Siamo un gruppo di cittadini e abbiamo deciso di proporre un acquisto collettivo di parte del terreno situato in quartiere Sacro Cuore, lungo la ferrovia; uno dei pochi terreni agricoli rimasti nel territorio comunale. Temiamo infatti che, con la sua vendita, il terreno diventi oggetto dell’ennesima operazione speculativa e venga edificato. Il nostro scopo principale è invece che esso conservi la sua attuale vocazione, visto che, come noto, la nostra città non ha certo bisogno di nuovi immobili e che, al contrario, è sempre più vitale conservare i pochi territori non cementificati che rimangono.

Il progetto PACTA si propone, in primo luogo, di preservare il terreno nella sua dimensione agricola, sottraendolo alle logiche dominanti, che privilegiano la speculazione edilizia causando l’inarrestabile riduzione del territorio destinato all’agricoltura e, comunque, libero da cementificazione. Il progetto mira in primo luogo a conservare la dimensione agricola del terreno, ma vuole essere anche un segnale forte della comunità contro il consumo di suolo.

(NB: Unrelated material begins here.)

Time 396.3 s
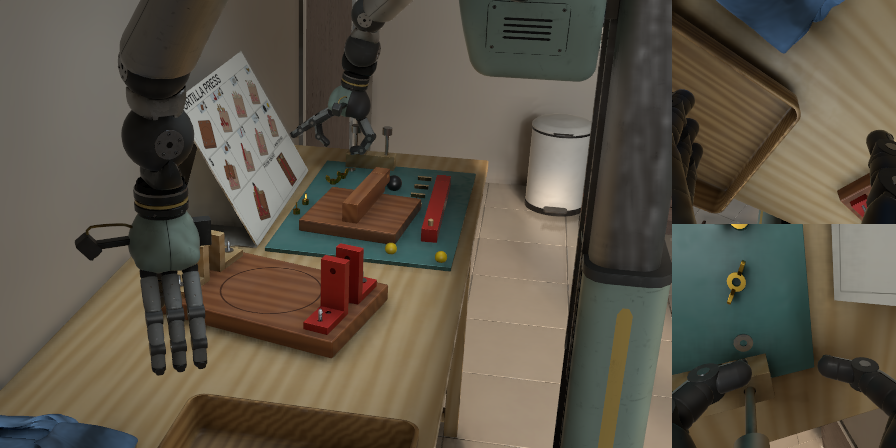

Quale strumento essenziale per raggiungere lo scopo di cui sopra, i partecipanti al progetto PACTA si vincolano a:

· mantenere il terreno a destinazione agricola
· non chiederne il cambio di destinazione
· non edificarlo, se non nei limiti in cui ciò sia richiesto per il migliore svolgimento delle attività che si intende realizzare (meglio specificate nei punti che seguono) e comunque senza finalità di guadagno
· non alienarlo, ove ciò comporti, anche in via remota ed anche indirettamente, la possibilità che il terreno venga distolto dalla sua vocazione agricola.

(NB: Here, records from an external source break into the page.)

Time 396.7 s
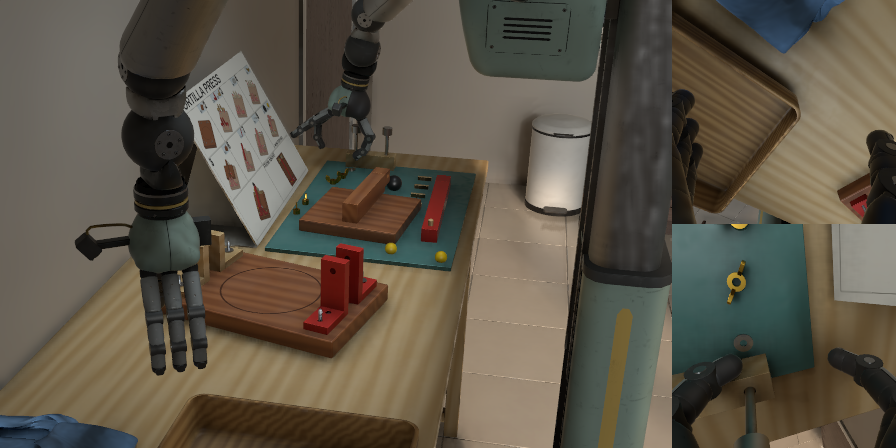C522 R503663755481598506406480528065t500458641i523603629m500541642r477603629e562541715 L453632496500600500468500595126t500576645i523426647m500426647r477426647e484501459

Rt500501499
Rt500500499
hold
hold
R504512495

Il progetto PACTA, nell’ambito della finalità di cui sopra, si propone di realizzare sul terreno attività agricole improntate al canone del rispetto, per l’ambiente, per la salute umana, nonché per la dignità dei lavoratori e del lavoro.
L’attività agricola sarà finalizzata alla produzione di cibo destinato al consumo umano ed il progetto si propone di distribuire quanto raccolto, indipendentemente dalle forme di scambio che saranno di volta in volta privilegiate, attraverso una filiera corta che privilegi il rapporto quanto più possibile diretto tra produttore e consumatore.

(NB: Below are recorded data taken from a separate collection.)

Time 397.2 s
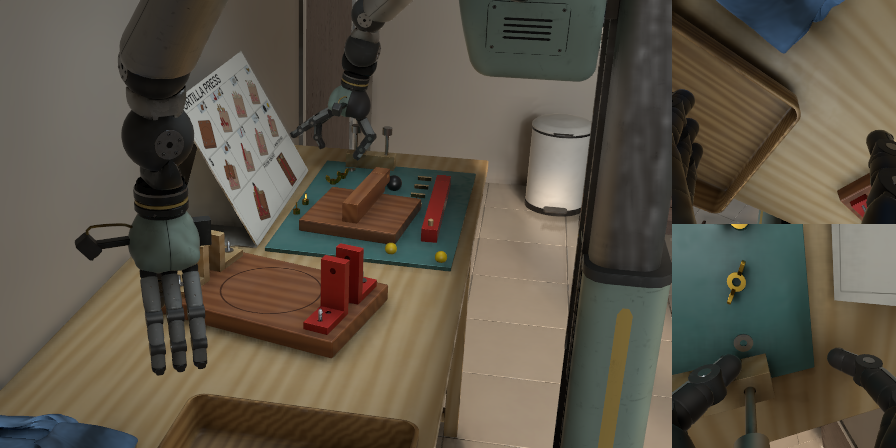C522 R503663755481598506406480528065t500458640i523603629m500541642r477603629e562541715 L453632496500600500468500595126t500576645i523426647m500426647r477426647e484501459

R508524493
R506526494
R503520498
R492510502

Allo scopo di favorire l’attività agricola e di diffondere la conoscenza della stessa nonché contribuire ad un rapporto più diretto tra le persone e la realtà agricola, il progetto si propone inoltre di rendere il terreno uno spazio di aggregazione sociale, dove realizzare iniziative di convivialità edeventi culturali finalizzati ad approfondire tematiche legate all’agricoltura, al consumo di suolo, alla filiera corta nella produzione del cibo e altre comunque connesse all’attività agricola svolta. 
Nel concreto abbiamo pensato a tre diverse tipologie di progetto ed entro settembre 2016 vorremmo capire quale tipologia di progetto abbia maggiori possibilità di poter partire, per questo chiediamo di compilare il questionario e di farlo compilare al maggior numero di persone che sai che possono essere interessate al progetto. Per compilare il questionario potete cliccare qui.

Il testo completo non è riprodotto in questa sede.